The framework is evaluated on two biologically relevant tasks: protein family classification and functional annotation. When the full set of discovered circuits is used, ProtoMech recovers 82‑89 % of the original ESM2 performance, demonstrating that the transcoders faithfully approximate the model’s behavior. More strikingly, a heavily compressed version that occupies under 0.8 % of the latent space still retains up to 79 % of the baseline accuracy. This shows that the essential computation can be distilled into a tiny, interpretable subnetwork.
Interpretability analyses reveal that individual latent dimensions correspond to concrete structural and functional motifs. Some dimensions are strongly activated by residues forming ligand‑binding pockets, others align with conserved signaling motifs, and a separate set tracks residues that contribute to thermodynamic stability. These mappings go beyond traditional attention‑map visualizations by providing a direct link between latent variables and biologically meaningful features.
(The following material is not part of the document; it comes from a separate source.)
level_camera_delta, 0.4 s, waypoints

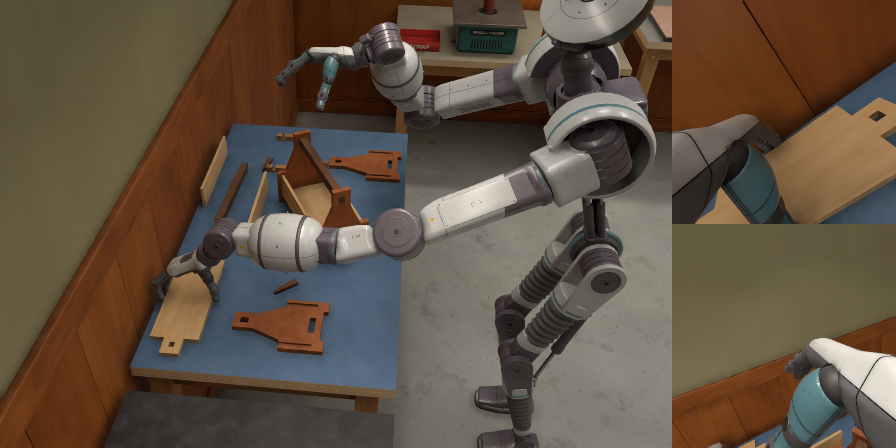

Building on this insight, the authors propose “circuit steering,” a method for deliberately nudging the model’s output toward desired functional outcomes by perturbing the identified latent dimensions. In protein design experiments, steering the circuits toward higher enzymatic activity yields designs that outperform baseline generative methods in more than 70 % of cases, as measured by in‑silico fitness scores. This demonstrates that the extracted circuits are not only explanatory but also actionable for engineering novel proteins.
Overall, ProtoMech makes four major contributions: (1) a cross‑layer transcoder architecture that captures inter‑layer dynamics; (2) a sparsity‑driven compression scheme that preserves most of the model’s predictive capability; (3) a biologically grounded mapping between latent dimensions and structural/functional motifs; and (4) a practical circuit‑steering protocol for high‑fitness protein design. By turning the black‑box nature of pLMs into a transparent, manipulable circuit diagram, ProtoMech opens new avenues for both fundamental understanding of deep sequence models and their application in rational protein engineering.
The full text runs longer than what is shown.